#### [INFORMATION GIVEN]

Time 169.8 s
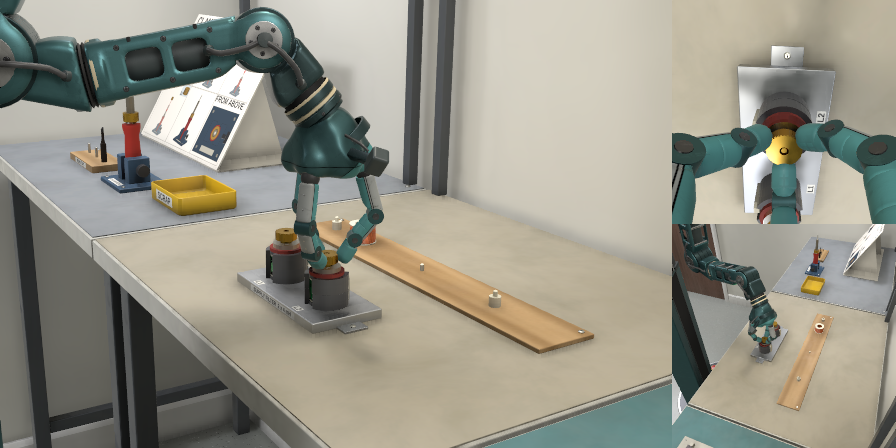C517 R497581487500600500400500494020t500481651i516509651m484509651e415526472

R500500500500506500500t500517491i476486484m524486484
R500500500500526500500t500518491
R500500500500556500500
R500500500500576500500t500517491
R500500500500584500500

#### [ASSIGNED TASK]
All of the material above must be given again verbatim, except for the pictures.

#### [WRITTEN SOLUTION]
Time 169.8 s
C517 R497581487500600500400500494020t500481651i516509651m484509651e415526472

R500500500500506500500t500517491i476486484m524486484
R500500500500526500500t500518491
R500500500500556500500
R500500500500576500500t500517491
R500500500500584500500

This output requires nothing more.